Washington aidera encore Citigroup

Cette nouvelle intervention de Washington dans le capital de Citigroup impose une refonte du conseil d’administration.
Photo: Agence France-Presse (photo) Cette nouvelle intervention de Washington dans le capital de Citigroup impose une refonte du conseil d’administration.

New York — Washington a tenté hier de stabiliser Citigroup, l'ex-première banque mondiale, en préparant une nouvelle montée au capital qui s'est soldée par un plongeon des places financières de la planète.

Citigroup et le Trésor ont détaillé, sans prononcer le mot de «nationalisation» partielle, les modalités d'une conversion des actions préférentielles en actions ordinaires, ouverte essentiellement à l'État fédéral, qui pourra ainsi détenir plus d'un tiers du capital.

Citigroup a mis en jeu pour 27,5 milliards de dollars d'actions préférentielles (rapportant un dividende mais pas de droit de vote). L'État va participer à hauteur de 25 milliards.

Cette opération va changer considérablement l'actionnariat de Citigroup. Tout d'abord, le Trésor, qui détenait déjà 7,8 % via deux précédentes interventions de sauvetage, devrait détenir 36 % de la banque new-yorkaise s'il convertit l'intégralité des actions préférentielles qu'il possède.

Il avait obtenu ces titres fin 2008 contre l'octroi de 45 milliards de dollars et sa garantie sur 300 milliards de dollars d'actifs de Citigroup, qui paie un lourd tribut pour son exposition aux placements risqués à l'origine de la crise financière.

Les investisseurs privés détenant des actions préférentielles pourraient représenter jusqu'à 26 % du capital, selon Citigroup. Le fonds souverain de Singapour a indiqué qu'il convertirait ses actions, ce qui portera sa participation à 11,1 %.

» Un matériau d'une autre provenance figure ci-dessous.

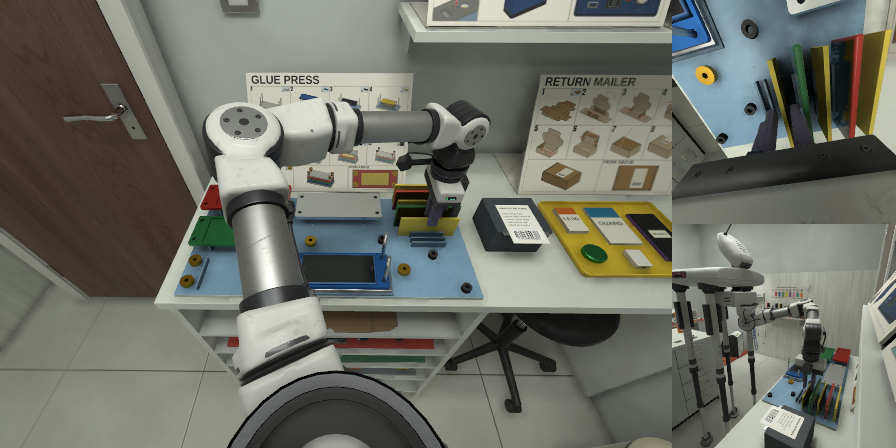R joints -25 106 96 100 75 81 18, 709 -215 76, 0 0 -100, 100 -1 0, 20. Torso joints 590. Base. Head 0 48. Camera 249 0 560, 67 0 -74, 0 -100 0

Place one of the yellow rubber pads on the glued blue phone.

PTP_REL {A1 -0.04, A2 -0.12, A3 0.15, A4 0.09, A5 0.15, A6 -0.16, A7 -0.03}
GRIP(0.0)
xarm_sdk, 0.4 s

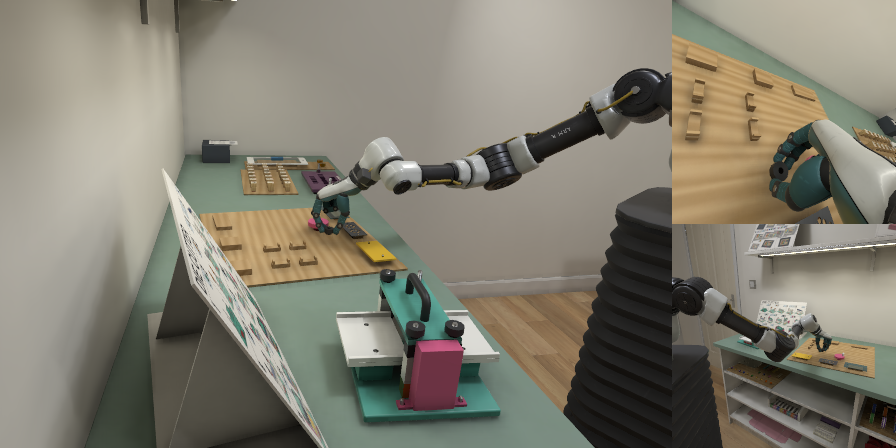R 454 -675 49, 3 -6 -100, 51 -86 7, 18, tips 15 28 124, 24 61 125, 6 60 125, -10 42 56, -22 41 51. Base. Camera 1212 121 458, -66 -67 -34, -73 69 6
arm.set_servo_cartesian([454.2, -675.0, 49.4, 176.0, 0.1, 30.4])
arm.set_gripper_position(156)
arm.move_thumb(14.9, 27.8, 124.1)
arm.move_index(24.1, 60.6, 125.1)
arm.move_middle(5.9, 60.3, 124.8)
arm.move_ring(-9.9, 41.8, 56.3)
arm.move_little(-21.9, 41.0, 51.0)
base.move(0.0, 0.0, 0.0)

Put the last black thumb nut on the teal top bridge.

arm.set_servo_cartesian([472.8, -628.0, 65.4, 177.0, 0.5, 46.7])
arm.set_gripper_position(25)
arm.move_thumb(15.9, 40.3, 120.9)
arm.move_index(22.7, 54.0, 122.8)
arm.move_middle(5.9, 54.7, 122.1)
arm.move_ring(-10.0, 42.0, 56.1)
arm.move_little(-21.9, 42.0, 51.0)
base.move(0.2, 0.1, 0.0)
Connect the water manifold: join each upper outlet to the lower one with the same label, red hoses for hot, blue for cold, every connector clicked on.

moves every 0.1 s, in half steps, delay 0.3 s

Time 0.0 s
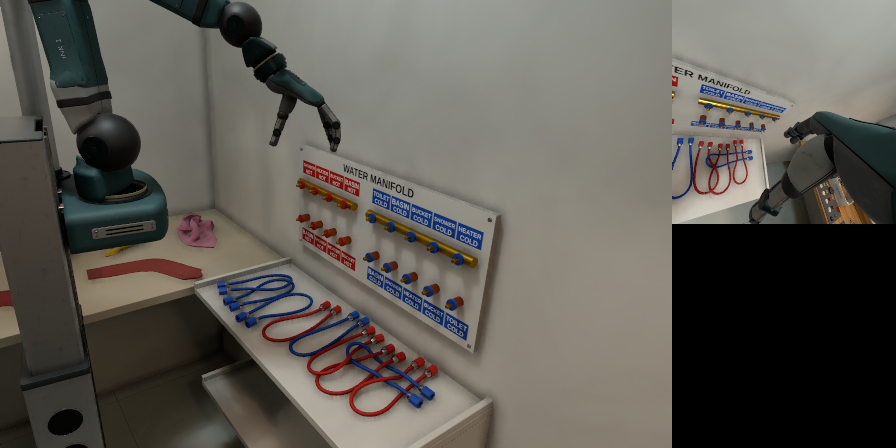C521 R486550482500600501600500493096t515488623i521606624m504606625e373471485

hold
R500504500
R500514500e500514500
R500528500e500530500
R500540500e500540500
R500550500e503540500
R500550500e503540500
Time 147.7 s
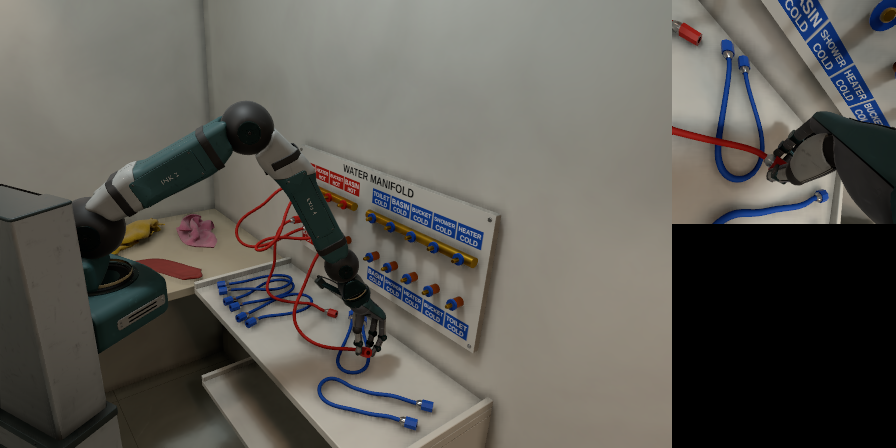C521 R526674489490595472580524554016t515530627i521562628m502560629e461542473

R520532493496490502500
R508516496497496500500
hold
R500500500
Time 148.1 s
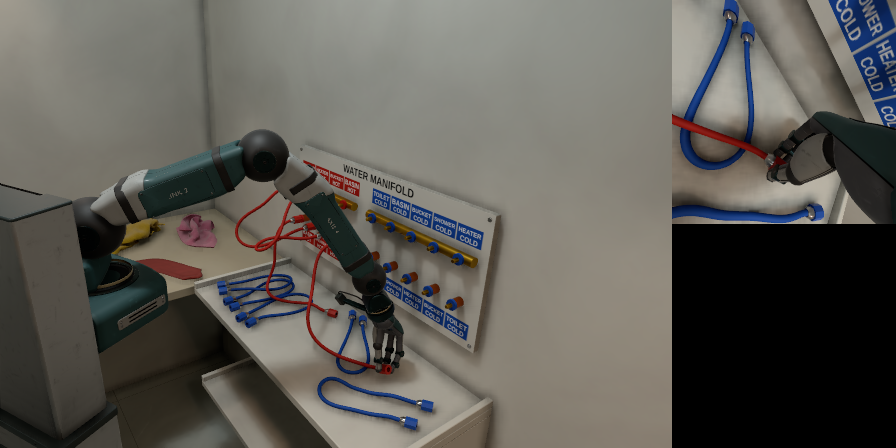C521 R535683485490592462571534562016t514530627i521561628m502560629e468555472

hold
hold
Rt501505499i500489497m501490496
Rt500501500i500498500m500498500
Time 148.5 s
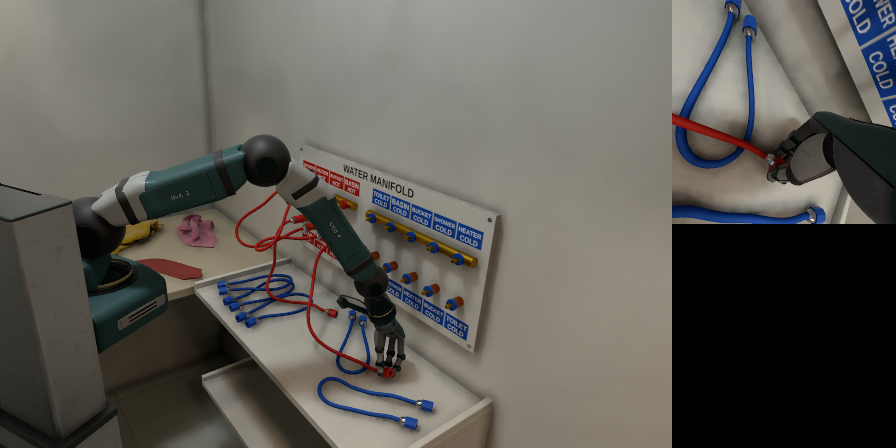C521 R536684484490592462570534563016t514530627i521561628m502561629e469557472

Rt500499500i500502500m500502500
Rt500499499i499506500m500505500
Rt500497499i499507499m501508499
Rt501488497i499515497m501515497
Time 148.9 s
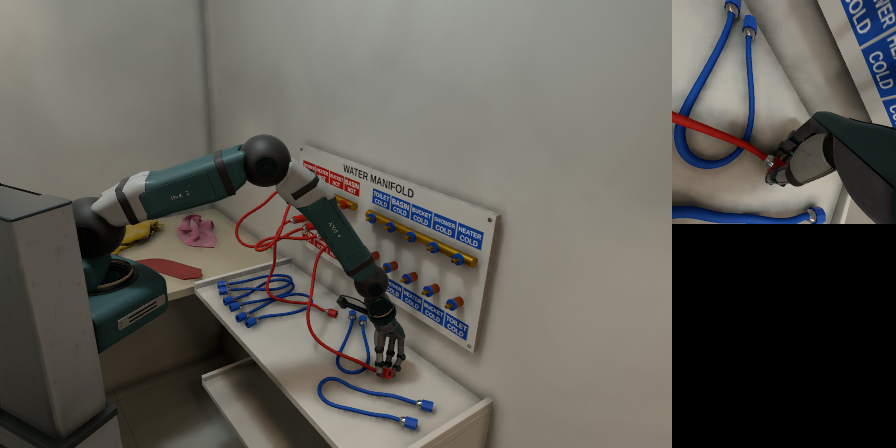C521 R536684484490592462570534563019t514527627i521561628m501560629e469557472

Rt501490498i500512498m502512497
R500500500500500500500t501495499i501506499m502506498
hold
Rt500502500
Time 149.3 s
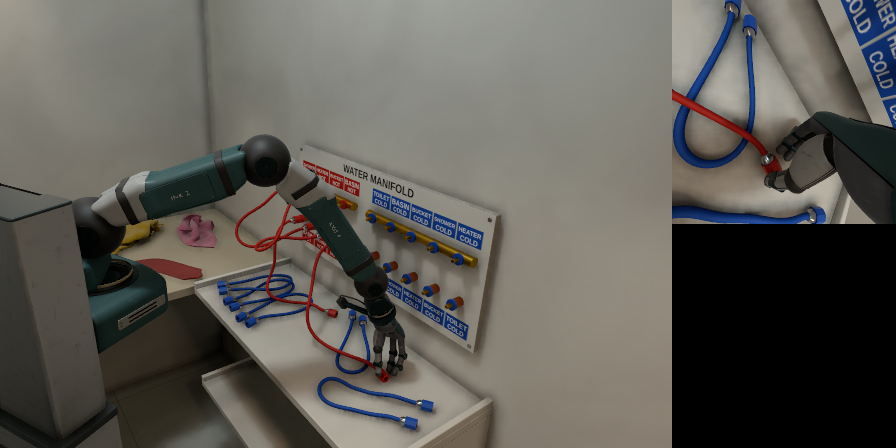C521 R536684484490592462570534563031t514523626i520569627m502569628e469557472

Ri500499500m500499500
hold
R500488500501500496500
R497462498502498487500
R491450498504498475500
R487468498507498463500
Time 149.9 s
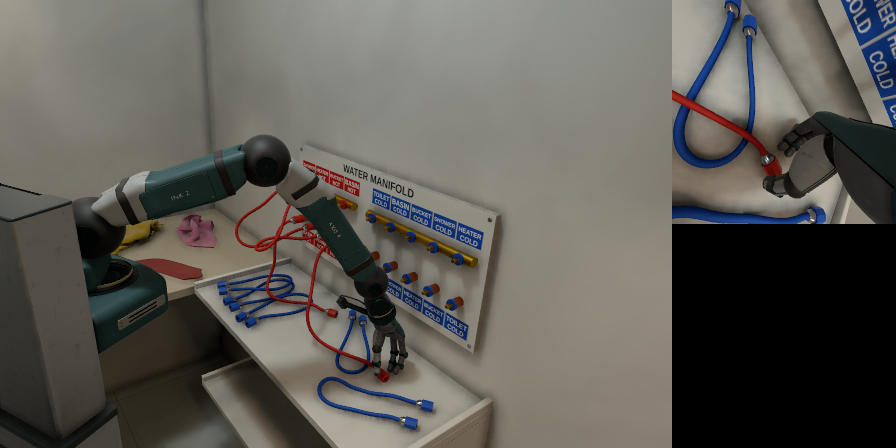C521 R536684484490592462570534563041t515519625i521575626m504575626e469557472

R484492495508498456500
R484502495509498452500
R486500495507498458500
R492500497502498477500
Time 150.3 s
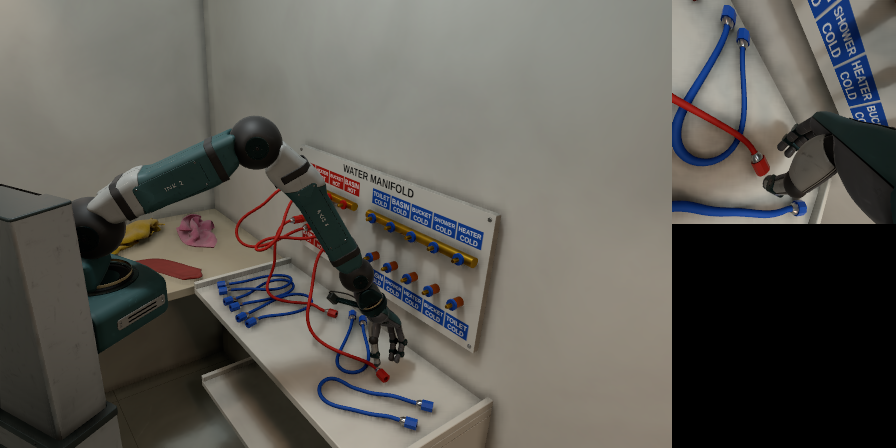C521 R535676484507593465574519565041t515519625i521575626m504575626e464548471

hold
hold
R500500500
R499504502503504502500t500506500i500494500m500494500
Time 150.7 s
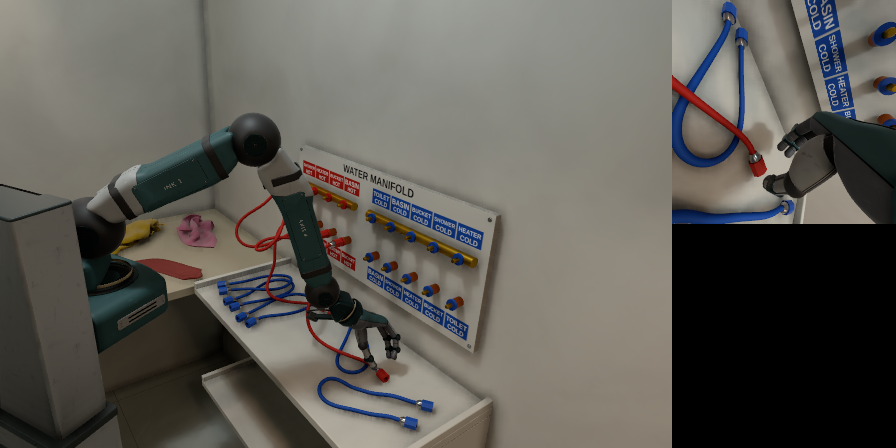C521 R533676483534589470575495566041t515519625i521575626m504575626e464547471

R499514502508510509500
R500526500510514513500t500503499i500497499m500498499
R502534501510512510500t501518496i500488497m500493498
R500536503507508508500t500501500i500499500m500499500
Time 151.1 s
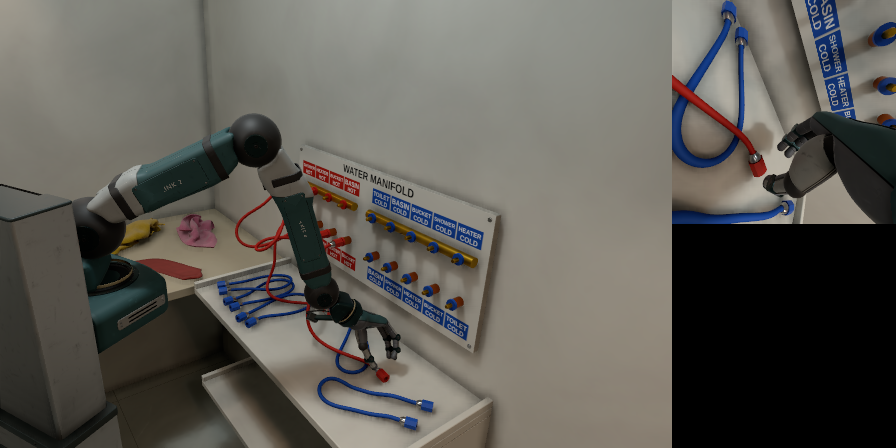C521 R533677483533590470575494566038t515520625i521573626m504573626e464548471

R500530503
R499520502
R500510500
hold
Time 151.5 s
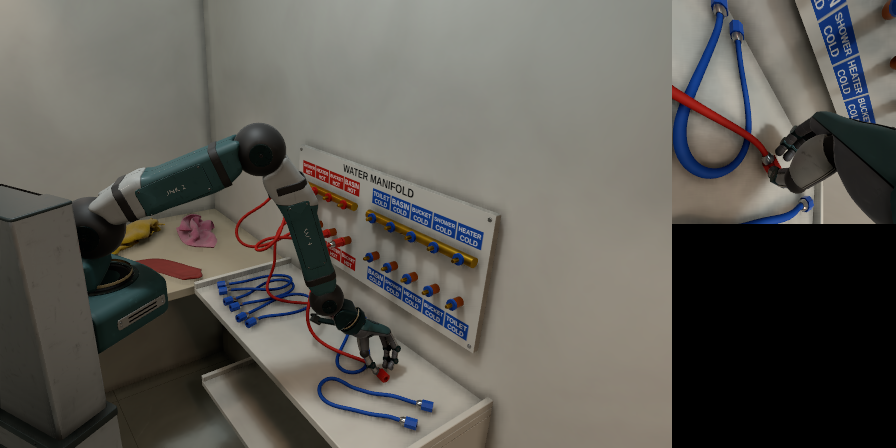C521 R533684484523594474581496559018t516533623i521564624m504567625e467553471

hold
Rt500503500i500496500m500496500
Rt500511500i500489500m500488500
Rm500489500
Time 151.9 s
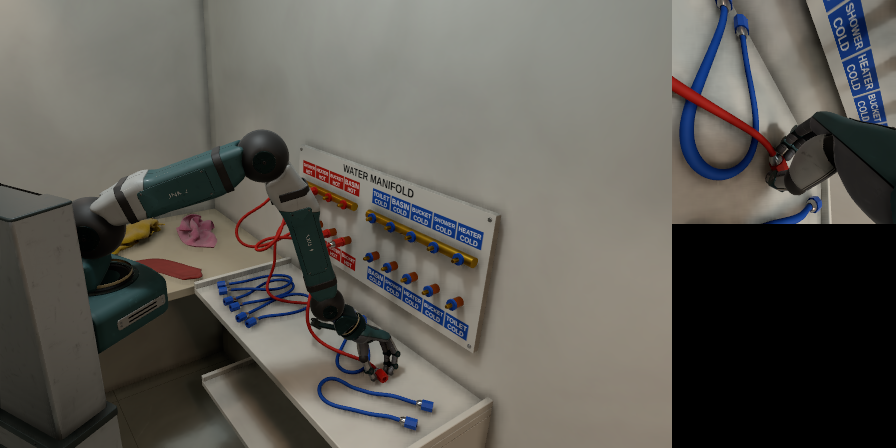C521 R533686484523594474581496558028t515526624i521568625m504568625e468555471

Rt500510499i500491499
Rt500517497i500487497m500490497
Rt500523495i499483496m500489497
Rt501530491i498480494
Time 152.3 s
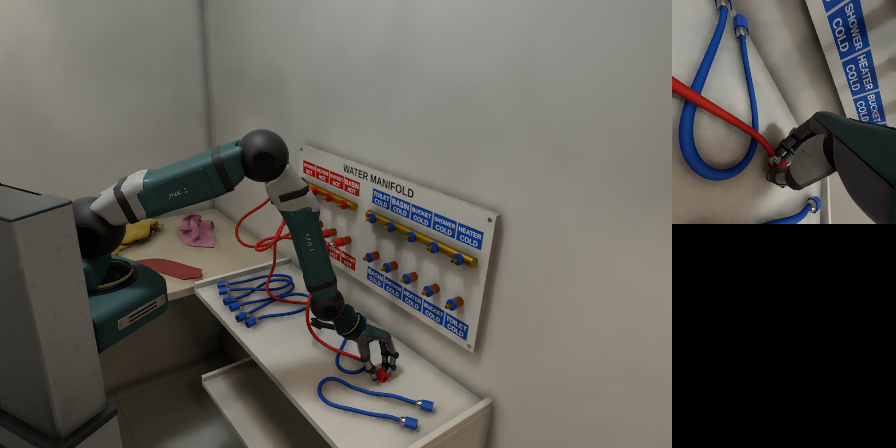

L'opération nécessitant la création d'actions ordinaires va diluer considérablement la part des actionnaires existants.

«Les contribuables détiendront plus d'actions Citigroup» que les actionnaires ordinaires, qui verront leur part réduite de 74 %, stigmatise Douglas A. McIntyre, analyste du site 247WallStreet.

Cette nouvelle intervention de Washington impose une refonte du conseil d'administration, qui accueillera «une majorité d'administrateurs indépendants dès que possible».

Tentant de parer aux critiques sur une mise sous tutelle de Citigroup, le directeur général Vikram Pandit, qui a été maintenu à son poste, a martelé sur la chaîne CNBC que sa direction «continue de prendre les décisions au quotidien».

Toutefois, cette opération «témoigne de l'importante fragilité de la banque, puisque visiblement les deux précédentes interventions de l'automne ne suffisent pas», s'inquiétait Gregori Volokhine, analyste de Meeschaert New York.

M. Pandit a d'ailleurs admis ne pas être en mesure «de savoir si nous aurons besoin d'autres apports en capital».

La nouvelle a eu un effet dévastateur sur les Bourses européennes et l'action Citigroup à Wall Street (-33,74 % à 16H45 GMT).

L'opération «est un douloureux rappel aux investisseurs privés que les règles peuvent changer au profit de l'État», notait Patrick O'Hare, analyste du site Briefing.

«Cette action soulève une question essentielle: en convertissant d'office les actions préférentielles à un taux imposé par l'État, cela ébranle une structure qui garantissait des rendements aux investisseurs privés, et force la main aux investisseurs», selon M. Volokhine.

Le taux de conversion des actions a été imposé à 3,25 $, au-delà du cours actuel, mais bien loin des 25 $ d'avant la crise.

L'initiative fait aussi craindre «que ce genre d'intervention ne se systématise pour d'autres banques, d'autant qu'aucune annonce concrète sur la manière de secourir les banques n'a vraiment été faite à ce jour par les autorités», ajoute cet analyste.